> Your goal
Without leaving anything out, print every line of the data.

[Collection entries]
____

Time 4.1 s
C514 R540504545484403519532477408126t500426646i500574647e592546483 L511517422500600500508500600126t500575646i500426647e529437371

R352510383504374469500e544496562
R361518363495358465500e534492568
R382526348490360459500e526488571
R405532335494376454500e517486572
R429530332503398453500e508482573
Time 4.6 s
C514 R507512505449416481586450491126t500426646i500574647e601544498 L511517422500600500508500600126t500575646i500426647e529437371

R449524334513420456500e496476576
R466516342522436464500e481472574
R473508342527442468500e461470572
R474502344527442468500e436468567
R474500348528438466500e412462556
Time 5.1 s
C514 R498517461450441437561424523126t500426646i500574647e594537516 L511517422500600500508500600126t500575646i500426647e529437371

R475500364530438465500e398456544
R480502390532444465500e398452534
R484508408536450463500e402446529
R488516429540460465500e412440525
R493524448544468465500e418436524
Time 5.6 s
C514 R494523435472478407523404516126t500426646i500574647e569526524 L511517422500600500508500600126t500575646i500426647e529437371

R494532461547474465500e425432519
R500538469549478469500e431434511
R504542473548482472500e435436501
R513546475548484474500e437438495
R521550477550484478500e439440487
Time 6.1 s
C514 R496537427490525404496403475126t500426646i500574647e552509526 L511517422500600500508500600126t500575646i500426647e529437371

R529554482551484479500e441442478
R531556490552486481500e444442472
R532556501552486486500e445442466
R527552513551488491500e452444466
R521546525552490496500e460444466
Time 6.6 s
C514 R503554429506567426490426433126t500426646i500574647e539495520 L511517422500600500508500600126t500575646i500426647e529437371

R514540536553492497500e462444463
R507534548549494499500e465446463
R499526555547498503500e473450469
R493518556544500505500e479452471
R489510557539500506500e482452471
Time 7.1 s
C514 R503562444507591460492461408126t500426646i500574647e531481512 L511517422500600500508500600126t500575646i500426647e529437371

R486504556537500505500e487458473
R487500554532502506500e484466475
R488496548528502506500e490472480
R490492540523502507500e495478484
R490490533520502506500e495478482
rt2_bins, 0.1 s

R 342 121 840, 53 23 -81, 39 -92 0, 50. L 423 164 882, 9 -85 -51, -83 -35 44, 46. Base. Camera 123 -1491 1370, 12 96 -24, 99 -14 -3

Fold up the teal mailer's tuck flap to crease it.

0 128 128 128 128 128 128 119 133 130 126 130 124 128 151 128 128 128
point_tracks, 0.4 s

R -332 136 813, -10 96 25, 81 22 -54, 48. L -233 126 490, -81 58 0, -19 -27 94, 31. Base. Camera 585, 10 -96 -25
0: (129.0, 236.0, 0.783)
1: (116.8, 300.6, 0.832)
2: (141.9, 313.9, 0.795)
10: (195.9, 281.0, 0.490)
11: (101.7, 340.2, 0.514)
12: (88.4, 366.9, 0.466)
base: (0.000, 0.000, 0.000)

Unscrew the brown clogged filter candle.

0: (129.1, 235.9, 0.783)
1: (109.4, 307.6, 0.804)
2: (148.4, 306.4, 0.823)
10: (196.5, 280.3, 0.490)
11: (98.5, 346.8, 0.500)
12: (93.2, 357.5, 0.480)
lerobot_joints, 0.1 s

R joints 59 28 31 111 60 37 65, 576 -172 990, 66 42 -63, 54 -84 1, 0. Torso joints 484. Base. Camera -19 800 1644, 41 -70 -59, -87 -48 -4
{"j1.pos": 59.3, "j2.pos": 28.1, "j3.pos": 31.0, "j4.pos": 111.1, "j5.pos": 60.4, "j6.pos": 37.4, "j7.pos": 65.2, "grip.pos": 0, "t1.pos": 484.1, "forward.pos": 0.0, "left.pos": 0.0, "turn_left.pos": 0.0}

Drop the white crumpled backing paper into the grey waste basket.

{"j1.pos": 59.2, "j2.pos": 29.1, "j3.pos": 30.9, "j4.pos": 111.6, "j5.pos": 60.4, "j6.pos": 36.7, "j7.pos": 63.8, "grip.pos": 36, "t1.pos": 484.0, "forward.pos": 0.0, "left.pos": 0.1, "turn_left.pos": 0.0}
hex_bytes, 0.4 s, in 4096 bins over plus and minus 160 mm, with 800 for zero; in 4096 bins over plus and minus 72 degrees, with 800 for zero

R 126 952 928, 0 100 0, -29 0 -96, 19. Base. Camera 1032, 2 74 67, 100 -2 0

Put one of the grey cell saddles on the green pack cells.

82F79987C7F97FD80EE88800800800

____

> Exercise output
Time 4.1 s
C514 R540504545484403519532477408126t500426646i500574647e592546483 L511517422500600500508500600126t500575646i500426647e529437371

R352510383504374469500e544496562
R361518363495358465500e534492568
R382526348490360459500e526488571
R405532335494376454500e517486572
R429530332503398453500e508482573
Time 4.6 s
C514 R507512505449416481586450491126t500426646i500574647e601544498 L511517422500600500508500600126t500575646i500426647e529437371

R449524334513420456500e496476576
R466516342522436464500e481472574
R473508342527442468500e461470572
R474502344527442468500e436468567
R474500348528438466500e412462556
Time 5.1 s
C514 R498517461450441437561424523126t500426646i500574647e594537516 L511517422500600500508500600126t500575646i500426647e529437371

R475500364530438465500e398456544
R480502390532444465500e398452534
R484508408536450463500e402446529
R488516429540460465500e412440525
R493524448544468465500e418436524
Time 5.6 s
C514 R494523435472478407523404516126t500426646i500574647e569526524 L511517422500600500508500600126t500575646i500426647e529437371

R494532461547474465500e425432519
R500538469549478469500e431434511
R504542473548482472500e435436501
R513546475548484474500e437438495
R521550477550484478500e439440487
Time 6.1 s
C514 R496537427490525404496403475126t500426646i500574647e552509526 L511517422500600500508500600126t500575646i500426647e529437371

R529554482551484479500e441442478
R531556490552486481500e444442472
R532556501552486486500e445442466
R527552513551488491500e452444466
R521546525552490496500e460444466
Time 6.6 s
C514 R503554429506567426490426433126t500426646i500574647e539495520 L511517422500600500508500600126t500575646i500426647e529437371

R514540536553492497500e462444463
R507534548549494499500e465446463
R499526555547498503500e473450469
R493518556544500505500e479452471
R489510557539500506500e482452471
Time 7.1 s
C514 R503562444507591460492461408126t500426646i500574647e531481512 L511517422500600500508500600126t500575646i500426647e529437371

R486504556537500505500e487458473
R487500554532502506500e484466475
R488496548528502506500e490472480
R490492540523502507500e495478484
R490490533520502506500e495478482
rt2_bins, 0.1 s

R 342 121 840, 53 23 -81, 39 -92 0, 50. L 423 164 882, 9 -85 -51, -83 -35 44, 46. Base. Camera 123 -1491 1370, 12 96 -24, 99 -14 -3

Fold up the teal mailer's tuck flap to crease it.

0 128 128 128 128 128 128 119 133 130 126 130 124 128 151 128 128 128
point_tracks, 0.4 s

R -332 136 813, -10 96 25, 81 22 -54, 48. L -233 126 490, -81 58 0, -19 -27 94, 31. Base. Camera 585, 10 -96 -25
0: (129.0, 236.0, 0.783)
1: (116.8, 300.6, 0.832)
2: (141.9, 313.9, 0.795)
10: (195.9, 281.0, 0.490)
11: (101.7, 340.2, 0.514)
12: (88.4, 366.9, 0.466)
base: (0.000, 0.000, 0.000)

Unscrew the brown clogged filter candle.

0: (129.1, 235.9, 0.783)
1: (109.4, 307.6, 0.804)
2: (148.4, 306.4, 0.823)
10: (196.5, 280.3, 0.490)
11: (98.5, 346.8, 0.500)
12: (93.2, 357.5, 0.480)
lerobot_joints, 0.1 s

R joints 59 28 31 111 60 37 65, 576 -172 990, 66 42 -63, 54 -84 1, 0. Torso joints 484. Base. Camera -19 800 1644, 41 -70 -59, -87 -48 -4
{"j1.pos": 59.3, "j2.pos": 28.1, "j3.pos": 31.0, "j4.pos": 111.1, "j5.pos": 60.4, "j6.pos": 37.4, "j7.pos": 65.2, "grip.pos": 0, "t1.pos": 484.1, "forward.pos": 0.0, "left.pos": 0.0, "turn_left.pos": 0.0}

Drop the white crumpled backing paper into the grey waste basket.

{"j1.pos": 59.2, "j2.pos": 29.1, "j3.pos": 30.9, "j4.pos": 111.6, "j5.pos": 60.4, "j6.pos": 36.7, "j7.pos": 63.8, "grip.pos": 36, "t1.pos": 484.0, "forward.pos": 0.0, "left.pos": 0.1, "turn_left.pos": 0.0}
hex_bytes, 0.4 s, in 4096 bins over plus and minus 160 mm, with 800 for zero; in 4096 bins over plus and minus 72 degrees, with 800 for zero

R 126 952 928, 0 100 0, -29 0 -96, 19. Base. Camera 1032, 2 74 67, 100 -2 0

Put one of the grey cell saddles on the green pack cells.

82F79987C7F97FD80EE88800800800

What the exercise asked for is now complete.